Use the makefile with GNU make to build the following programs:

  genrandq - generate a random charge grid of indicated size

  compgrid - compute potential grid from given charge grid

  diffgrid - compare error between two grids


Simple implementations of the lattice cutoff algorithms are in
lattice_cutoff.c (built into compgrid) for you to examine and
test your code against.


Work through the following example:

$ make

$ ./genrandq 23 19 22 q.dat
  (generate random 23 x 19 x 22 charge grid)

$ ./compgrid q.dat ecutoff.dat
  (compute potentials using cutoff algorithm, nonperiodic boundaries)

$ ./compgrid -v q.dat edirect.dat
  (use direct algorithm, nonperiodic boundaries)

$ ./diffgrid ecutoff.dat edirect.dat
  (should indicate that grids are identical)

$ ./compgrid -p q.dat epcutoff.dat
  (use cutoff algorithm, periodic boundaries - note how slow this is!
  It's slow because of the remainder operator used in the inner loop
  that wraps an index around the edge of the grid.  You'll need to
  determine a better way to do this.)

$ ./compgrid -v -p q.dat epdirect.dat
  (use direct algorithm, periodic boundaries)

$ ./diffgrid epcutoff.dat epdirect.dat
  (this time you'll have some roundoff error due to summing the terms
  in a different order)

Try doing "make opcount" and re-running the cutoff algorithms.  This
gives the floating point operation count.

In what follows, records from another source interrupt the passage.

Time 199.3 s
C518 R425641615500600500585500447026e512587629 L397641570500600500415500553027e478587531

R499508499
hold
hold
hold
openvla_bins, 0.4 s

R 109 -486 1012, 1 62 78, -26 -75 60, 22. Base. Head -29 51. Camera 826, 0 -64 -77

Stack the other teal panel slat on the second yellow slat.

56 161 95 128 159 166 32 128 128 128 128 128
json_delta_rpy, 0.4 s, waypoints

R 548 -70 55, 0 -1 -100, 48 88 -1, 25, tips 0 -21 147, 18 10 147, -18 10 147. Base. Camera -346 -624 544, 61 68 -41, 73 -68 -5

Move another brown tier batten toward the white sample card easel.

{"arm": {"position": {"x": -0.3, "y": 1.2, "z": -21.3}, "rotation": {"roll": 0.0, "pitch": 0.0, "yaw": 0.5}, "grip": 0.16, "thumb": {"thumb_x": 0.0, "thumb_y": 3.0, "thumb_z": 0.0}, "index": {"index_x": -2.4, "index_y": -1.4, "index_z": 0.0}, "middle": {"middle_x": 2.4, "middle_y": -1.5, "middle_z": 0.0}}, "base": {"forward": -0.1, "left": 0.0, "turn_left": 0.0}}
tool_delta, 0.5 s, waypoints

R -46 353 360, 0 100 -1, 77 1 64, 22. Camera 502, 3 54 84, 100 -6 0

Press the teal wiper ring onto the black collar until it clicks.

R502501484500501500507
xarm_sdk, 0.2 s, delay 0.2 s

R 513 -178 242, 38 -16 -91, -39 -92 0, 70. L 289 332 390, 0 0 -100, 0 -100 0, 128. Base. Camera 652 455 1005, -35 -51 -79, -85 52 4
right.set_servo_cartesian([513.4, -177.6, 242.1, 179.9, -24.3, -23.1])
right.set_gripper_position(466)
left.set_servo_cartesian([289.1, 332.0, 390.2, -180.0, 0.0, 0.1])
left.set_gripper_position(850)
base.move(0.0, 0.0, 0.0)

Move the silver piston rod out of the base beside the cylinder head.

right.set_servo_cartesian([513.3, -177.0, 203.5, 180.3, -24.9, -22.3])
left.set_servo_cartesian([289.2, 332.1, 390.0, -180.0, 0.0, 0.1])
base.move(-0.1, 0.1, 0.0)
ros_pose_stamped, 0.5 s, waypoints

For this project, you need to implement the cutoff routines in
lattice_cutoff.c with CUDA.  You will need to find a better indexing
strategy for periodic boundaries than the one presented here (the
remainder operator would kill your GPU performance).  Your code needs
to be able to handle lattice sizes ranging from 25^3 up to 150^3, and
you are welcome to push these limits.  The weight lattice ranges are
determined by the integer radius ceil(2*a/h)-1, where a is the cutoff
distance and h is the grid spacing (see lattice_weights.c for details
on the softened potential function to be used).  You can expect the
parameter ranges not to exceed 8<=a<=12 and 2<=h<=3, implying that
the weight lattices have dimensions in the range 11^3 up to 23^3.

You should test in some systematic manner the full range of grid
dimensions and method parameters.  Your concluding report needs to
explain your implementation(s), present the performance results,
and discuss any hardware restrictions that limit your performance.